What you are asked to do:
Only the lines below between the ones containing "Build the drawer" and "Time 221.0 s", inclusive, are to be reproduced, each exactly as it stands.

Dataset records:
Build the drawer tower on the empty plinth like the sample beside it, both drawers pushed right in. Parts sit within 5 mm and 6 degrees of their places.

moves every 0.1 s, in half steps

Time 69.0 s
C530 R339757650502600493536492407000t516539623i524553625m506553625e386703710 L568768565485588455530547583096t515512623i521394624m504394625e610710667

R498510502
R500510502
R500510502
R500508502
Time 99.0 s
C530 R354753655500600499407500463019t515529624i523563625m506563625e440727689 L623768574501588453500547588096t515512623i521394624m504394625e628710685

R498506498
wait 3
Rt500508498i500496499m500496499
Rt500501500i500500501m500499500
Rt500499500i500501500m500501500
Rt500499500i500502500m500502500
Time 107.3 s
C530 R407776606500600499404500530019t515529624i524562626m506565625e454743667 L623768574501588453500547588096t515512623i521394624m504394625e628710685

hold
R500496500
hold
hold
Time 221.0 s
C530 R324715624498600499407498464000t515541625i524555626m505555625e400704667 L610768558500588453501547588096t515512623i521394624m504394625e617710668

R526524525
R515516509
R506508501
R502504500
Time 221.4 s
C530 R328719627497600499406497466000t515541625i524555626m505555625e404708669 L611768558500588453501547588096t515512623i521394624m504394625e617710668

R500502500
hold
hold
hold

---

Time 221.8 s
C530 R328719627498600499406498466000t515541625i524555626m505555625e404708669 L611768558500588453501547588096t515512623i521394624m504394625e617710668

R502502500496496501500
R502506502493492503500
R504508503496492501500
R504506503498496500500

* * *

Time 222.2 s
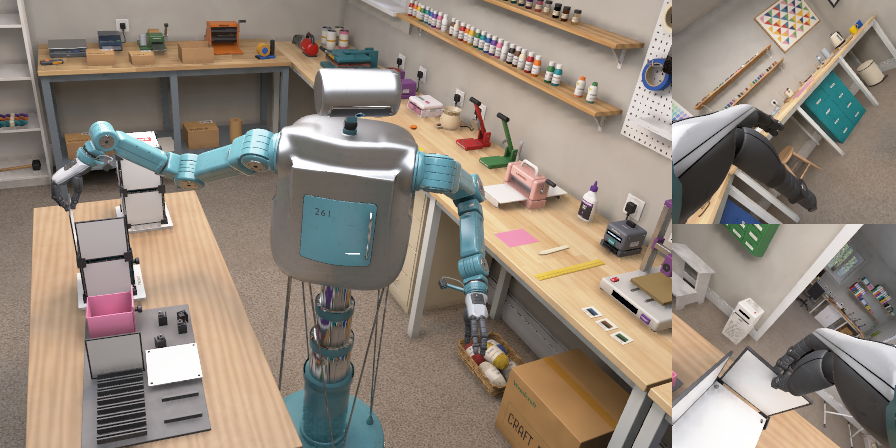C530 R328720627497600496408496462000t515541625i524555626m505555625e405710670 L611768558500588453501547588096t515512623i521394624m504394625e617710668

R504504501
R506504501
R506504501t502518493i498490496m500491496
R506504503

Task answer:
Build the drawer tower on the empty plinth like the sample beside it, both drawers pushed right in. Parts sit within 5 mm and 6 degrees of their places.

moves every 0.1 s, in half steps

Time 69.0 s
C530 R339757650502600493536492407000t516539623i524553625m506553625e386703710 L568768565485588455530547583096t515512623i521394624m504394625e610710667

R498510502
R500510502
R500510502
R500508502
Time 99.0 s
C530 R354753655500600499407500463019t515529624i523563625m506563625e440727689 L623768574501588453500547588096t515512623i521394624m504394625e628710685

R498506498
wait 3
Rt500508498i500496499m500496499
Rt500501500i500500501m500499500
Rt500499500i500501500m500501500
Rt500499500i500502500m500502500
Time 107.3 s
C530 R407776606500600499404500530019t515529624i524562626m506565625e454743667 L623768574501588453500547588096t515512623i521394624m504394625e628710685

hold
R500496500
hold
hold
Time 221.0 s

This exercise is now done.